In general we may say that search engines, depending on how they are used, suffer from both of these problems, while directories mainly have the “high precision and low recall”-problem, depending on how much of all available information on a topic that actually can be found in the directory. We want to create a search tool that refines the users’ search, making the search definition less rigid without turning “user-unfriendly”, until as much of the relevant information as possible and very little nonrelevant information is returned, as shown in Figure 7-3. In addition, the returned information should be presented ranked in an order decided by the user, instead of in an order assumed interesting to the user by the search tool.

7.2 A Typology Of Searching

Different people prefer to search in different ways. When you are new to a search system, you will want instructions and support in searching and understanding how the search is done. When you are an expert user of a search system, you just want to do what you want as fast as possible. Sometimes people search for something very specific, which can be formulated in a query. In other situations, people just look for general information on some topic, and instead of searching for something in particular, they prefer to browse more or less by random, and every now and then serendipity takes them to something interesting.

These ways of classifying searching can be shown in a two-dimensional grid, where our users need to be supported in different ways in the four main ways of searching:

Novice Users Expert Users

Navigate The hierarchy must be easy to browse, with good explanations on how to move in it and on what information the different parts of the hierarchy contain. The screen must not contain so much information that the user is over-whelmed.
Less information on how to use the system is required, so more actual hierarchy information can be on-screen at any time. Classification codes can be used to a larger extent, instead of explanations.

Query The user must be guided through the various options for refining the search in all different ways offered by the system. It must be ensured that the hits are ranked the way the user actually wants them to be ranked, and explanations on what criteria each hit matched must be available.

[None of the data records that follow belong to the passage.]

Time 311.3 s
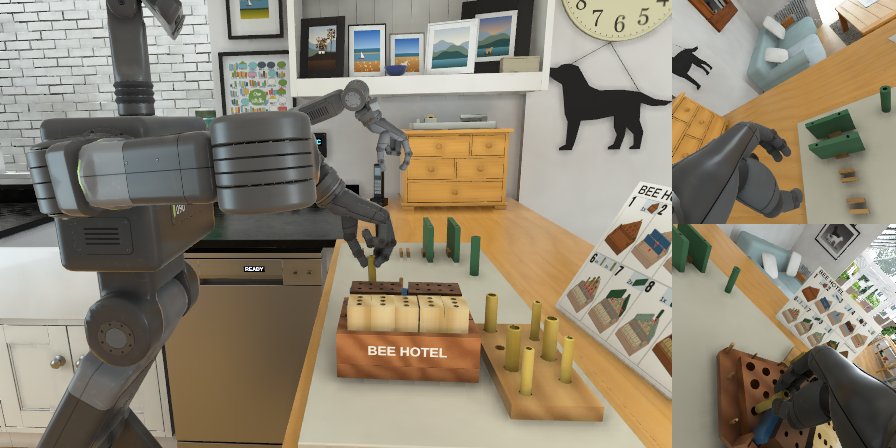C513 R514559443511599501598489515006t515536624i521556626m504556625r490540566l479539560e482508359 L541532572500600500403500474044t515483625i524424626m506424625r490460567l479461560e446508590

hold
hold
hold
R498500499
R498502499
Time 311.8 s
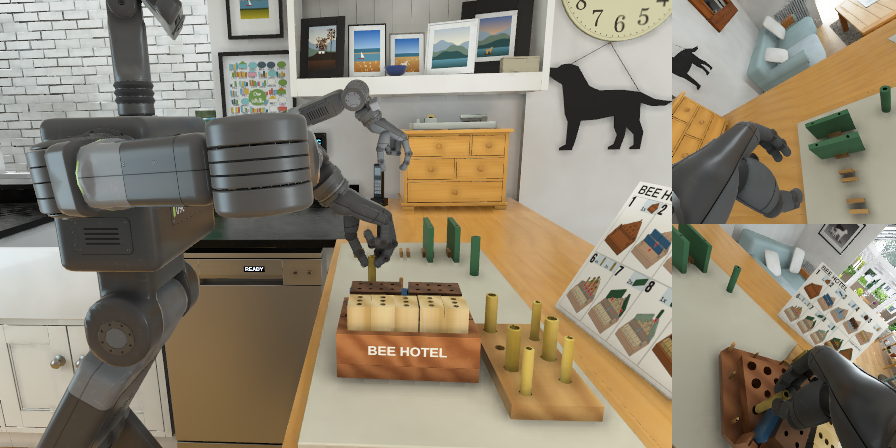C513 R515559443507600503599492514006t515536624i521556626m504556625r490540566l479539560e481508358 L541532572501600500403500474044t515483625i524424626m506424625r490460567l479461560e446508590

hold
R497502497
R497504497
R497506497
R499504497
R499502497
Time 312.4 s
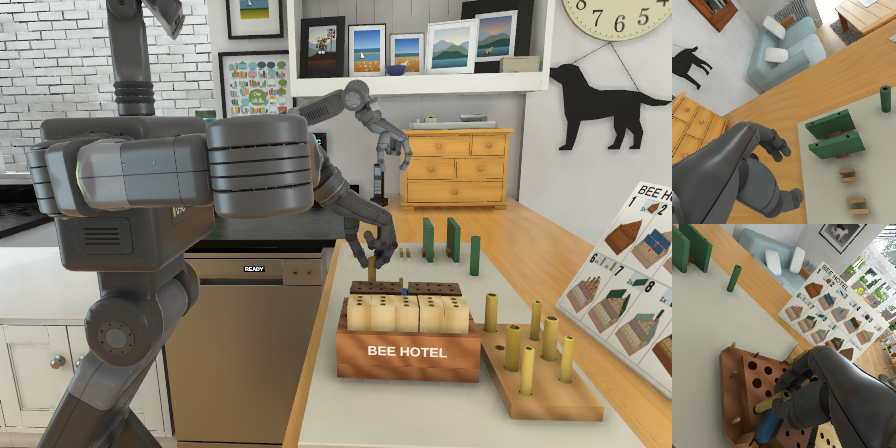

Instead of guiding the user from step to step, queries can be done through forms, where the expert user uses the fields necessary to perform the search. Boolean expressions can be used to formulate the queries.

In other words; we need to come up with more than one way of using our hierarchy as a search tool. The same data must be processed and presented through different user interfaces. In addition to the search and navigate interfaces, we also need an interface for letting people submit their Web pages for indexing and updating.

7.3 Navigating The Index

Many spend a lot of time “surfing the Net”, meaning just following links from Web page to Web page, looking for something that somehow is of interest to them. We can let people “surf” our index, whether they are looking for something in particular or they are just browsing out of curiosity.

7.3.1 Navigation For Novice Users

Using the data collected and indexed by the agent-supported classification personnel, we can offer several approaches to navigating the index. The most natural approach may be to let users navigate in the extended Dewey hierarchy. The “Dewey for Windows” design should be converted to a Web version. Particularly the “DDC Summary”- and the “DDC Pages”-windows offered in DfW together give a very good impression of what categories and topics there are in the Dewey system, and what they contain.

It must be easy to see information about what area of the hierarchy you “are in” at any time. In addition to looking at what can be found in that area, it is necessary to show what can be found by moving one level up or down in the hierarchy.

While navigating in the hierarchy, the users must be able to toggle between only seeing the topic headings and seeing the actual entries that are indexed under the various topics. At any time, when having found a topic that is of interest to the user, it should be possible for the user to navigate among the Web pages along other dimensions, for example by page class, language, ratings or graphics use. Changing what dimension to navigate along can be done at any time, and if it is done systematically, it can be used to efficiently narrow down the range of pages to navigate between. The downside of this is that for document properties that are not required but optional for the indexing, this means that pages without a value for that particular property will not be found through hierarchy navigation.

When the number of pages within the navigation space is reduced to a relatively small number, an interesting option may be to retrieve the first few lines of text from these pages for the user to view, to help the user in deciding what page to go to. If a Web page has been given several codes for Dewey classification and/or page class, it should be possible to move directly to the other area(s) of the hierarchy where the page also can be found indexed.

7.3.2 Navigation For Expert Users

The difference between navigation for novices and experts does not have to be very large. The main difference is that experts do not need so much help in using the system, and they will not be so easily confused by large amounts of information on the screen. Expert users may also want to be able to toggle between using the numeric “machine-readable” codes and using the textual representations the codes map to.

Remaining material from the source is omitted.